A friend of mine had talked about the Outlander series, and told me to read it. But I thought it wasn’t for me – I don’t do romance novels, and I was put off by the fact that there were 7 (now 8, maybe more) books in the series. Those things still stand, and I’m making no promises that I’ll read every single one, but there is no denying the fact that I have very much enjoyed the series so far.

The first book, Cross Stitch, introduces Claire and her husband Frank, who are trying to rediscover their love following a long separation during World War II – he being a soldier, she a field nurse. They take a trip to Scotland, where Frank can share with Claire his love of history, and research his family tree.  While there, Claire visits and ancient stone circle and his transported back in time to the 1740’s, the time of the Jacobite Rebellion, when the Scottish Highlands were a dangerous place to be. In trying to find her way home she meets Jamie Fraser, and ultimately becomes torn between wanting to her back to her own time, and wanting to stay.

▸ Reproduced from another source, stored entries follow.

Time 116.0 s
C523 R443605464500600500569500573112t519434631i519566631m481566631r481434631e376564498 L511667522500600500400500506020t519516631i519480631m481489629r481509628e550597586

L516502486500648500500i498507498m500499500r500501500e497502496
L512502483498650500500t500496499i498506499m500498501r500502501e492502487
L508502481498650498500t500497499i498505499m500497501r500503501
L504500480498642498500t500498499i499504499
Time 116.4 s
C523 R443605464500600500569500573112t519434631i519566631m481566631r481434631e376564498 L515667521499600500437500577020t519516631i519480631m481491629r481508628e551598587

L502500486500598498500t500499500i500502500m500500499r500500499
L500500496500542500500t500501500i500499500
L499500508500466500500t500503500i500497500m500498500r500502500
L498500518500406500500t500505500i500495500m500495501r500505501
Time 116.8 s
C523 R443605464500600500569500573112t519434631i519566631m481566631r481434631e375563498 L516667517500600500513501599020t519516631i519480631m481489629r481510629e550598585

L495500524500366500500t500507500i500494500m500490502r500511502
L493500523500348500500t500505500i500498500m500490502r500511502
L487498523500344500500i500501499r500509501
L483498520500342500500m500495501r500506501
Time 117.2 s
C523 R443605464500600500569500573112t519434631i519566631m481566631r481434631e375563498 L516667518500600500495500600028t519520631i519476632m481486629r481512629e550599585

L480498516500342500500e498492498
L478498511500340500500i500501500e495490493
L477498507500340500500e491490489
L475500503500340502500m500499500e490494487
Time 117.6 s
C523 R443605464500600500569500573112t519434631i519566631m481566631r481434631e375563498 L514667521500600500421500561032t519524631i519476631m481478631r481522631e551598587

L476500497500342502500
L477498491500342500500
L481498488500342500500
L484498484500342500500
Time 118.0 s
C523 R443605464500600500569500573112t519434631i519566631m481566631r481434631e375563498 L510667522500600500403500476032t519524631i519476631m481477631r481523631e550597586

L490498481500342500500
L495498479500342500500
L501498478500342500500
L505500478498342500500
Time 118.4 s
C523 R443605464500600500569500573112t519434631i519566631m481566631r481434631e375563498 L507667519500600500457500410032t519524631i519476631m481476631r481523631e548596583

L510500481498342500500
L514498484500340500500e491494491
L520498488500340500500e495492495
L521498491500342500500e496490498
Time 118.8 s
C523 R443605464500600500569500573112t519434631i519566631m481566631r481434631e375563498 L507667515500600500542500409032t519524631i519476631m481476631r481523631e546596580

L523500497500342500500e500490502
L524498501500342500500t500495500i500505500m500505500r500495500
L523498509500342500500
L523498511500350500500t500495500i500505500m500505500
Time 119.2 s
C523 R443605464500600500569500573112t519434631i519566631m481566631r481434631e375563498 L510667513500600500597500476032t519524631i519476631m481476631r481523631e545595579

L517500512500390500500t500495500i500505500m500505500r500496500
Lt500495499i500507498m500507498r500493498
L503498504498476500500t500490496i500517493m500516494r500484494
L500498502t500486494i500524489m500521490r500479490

There are a number of reasons why this book works so well. Firstly, there is a lot of real historical detail, which makes it much more interesting than just a raunchy love story that happens to be set in the past. Secondly, making Claire a World War II field nurse makes it a lot easier for the reader to believe that she could survive in Jacobite Scotland – she’s used to war and conflict, to seeing death and injury, and living in difficult conditions devoid of twentieth century home comforts. And, lets face it, the home comforts of the 1940’s aren’t exactly as comfortable as those of today. If she had been from the 1990’s, when Gabaldon wrote the novel, I don’t think it would have worked. Thirdly, Claire is a good strong character, not at all a damsel in distress type, which would have been just irritating. She helps and guides Jamie as much as he helps and guides her.

“You are my courage as I am your conscience. You are my heart, and I your compassion. We neither of us are whole, alone. Do ye not know that, Sassenach?”

The rich historical backdrop and beautiful Highland setting, plus interesting secondary characters such as Dougal and Gellis, added to my enjoyment of this book. It isn’t flat and one dimensional, as I had feared. And the recent TV adaptation is just brilliant in my opinion – perfectly cast and very well acted. Tobias Menzies in particular, as both Frank and Frank’s ancestor Jack Randall, is fantastic. Randall has to be one of the most ruthless characters I have ever encountered, and the scenes between him and Sam Heughan as Jamie in particular are as gripping as they are disturbing.

A word of warning – each book in this series is seriously long, and I have to admit to skipping more than a few pages in books two and three. I personally don’t think any book should be (or needs to be) over 1000 pages, and the bits I skipped were no loss to the story over all. I’m not sure how Claire and Jamie’s story can continue over so many long novels without losing my interest, but I’d be happy to be proved wrong – book four, Drums of Autumn, awaits.